A hearty and flavorful one-pot meal where buckwheat, coconut milk, and mushrooms form a great combination. The lightly spicy curry gives the dish a pleasant warmth. Easy and quick to prepare and perfect for cooler autumn evenings. Tastes great reheated the next day too.
Equipment
- 1 medium pot
Ingredients
- 3 sl cooking oil
- 3 onion
- 200 g fresh mushrooms
- 300 g buckwheat groats
- 1 teaspoon salt adjust to taste
- 1,5 teaspoon curry powder adjust to taste
- 700 ml boiling water
- 400 ml coconut milk
Instructions
- Heat a pot. Add oil and chopped onions. Fry for a few minutes until onions soften.

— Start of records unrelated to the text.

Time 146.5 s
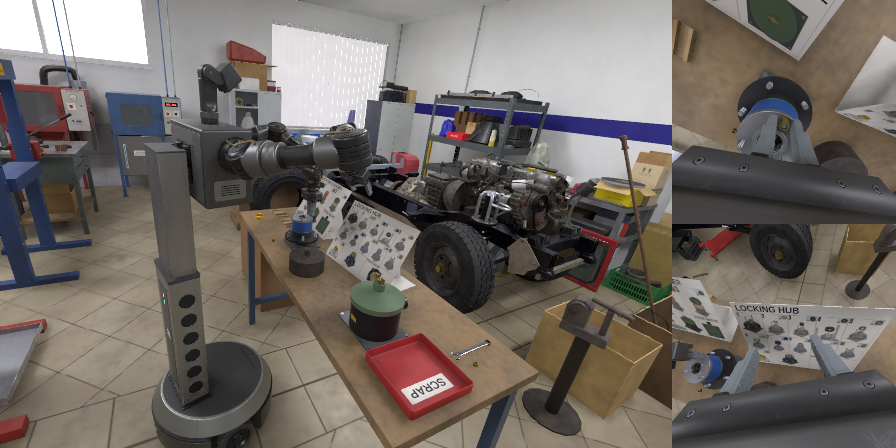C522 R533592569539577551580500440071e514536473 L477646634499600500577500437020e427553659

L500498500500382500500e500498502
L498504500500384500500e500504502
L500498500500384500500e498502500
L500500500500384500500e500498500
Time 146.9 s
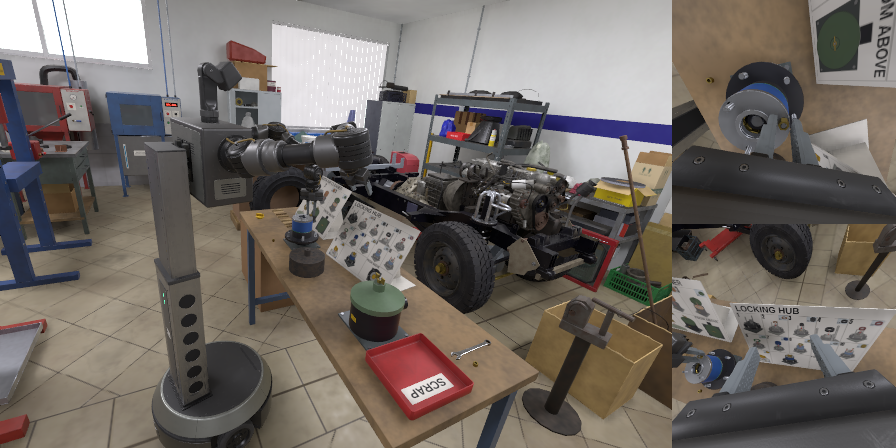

- Add the sliced mushrooms and fry for a few more minutes. Add salt.
- Add buckwheat groats and curry powder, stir through and fry for another minute.
- Pour boiling water over it, cover the pot with a lid and let it simmer over low heat for 8 minutes.
- Add the coconut milk, stir and simmer with the lid on for another 8 minutes.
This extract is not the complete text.